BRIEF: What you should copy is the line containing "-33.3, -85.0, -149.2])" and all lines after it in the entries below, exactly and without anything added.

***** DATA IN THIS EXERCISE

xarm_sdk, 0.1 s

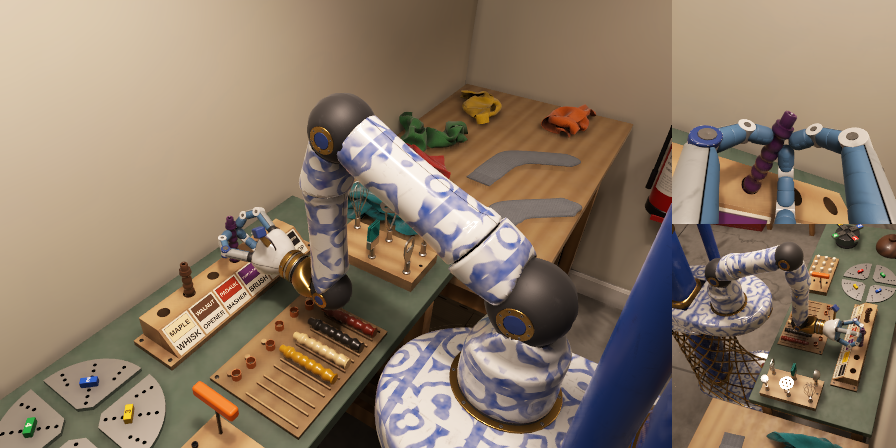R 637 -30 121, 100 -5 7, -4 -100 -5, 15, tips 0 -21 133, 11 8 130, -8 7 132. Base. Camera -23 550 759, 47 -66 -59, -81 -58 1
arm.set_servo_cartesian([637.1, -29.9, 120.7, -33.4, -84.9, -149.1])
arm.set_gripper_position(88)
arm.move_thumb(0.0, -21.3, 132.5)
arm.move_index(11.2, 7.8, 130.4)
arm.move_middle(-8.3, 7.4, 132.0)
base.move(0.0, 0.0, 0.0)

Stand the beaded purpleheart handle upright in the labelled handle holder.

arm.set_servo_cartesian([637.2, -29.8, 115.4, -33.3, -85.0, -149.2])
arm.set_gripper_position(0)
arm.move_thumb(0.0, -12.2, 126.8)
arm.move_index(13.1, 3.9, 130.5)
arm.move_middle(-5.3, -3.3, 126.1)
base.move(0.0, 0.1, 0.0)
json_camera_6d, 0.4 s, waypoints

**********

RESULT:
arm.set_servo_cartesian([637.2, -29.8, 115.4, -33.3, -85.0, -149.2])
arm.set_gripper_position(0)
arm.move_thumb(0.0, -12.2, 126.8)
arm.move_index(13.1, 3.9, 130.5)
arm.move_middle(-5.3, -3.3, 126.1)
base.move(0.0, 0.1, 0.0)
json_camera_6d, 0.4 s, waypoints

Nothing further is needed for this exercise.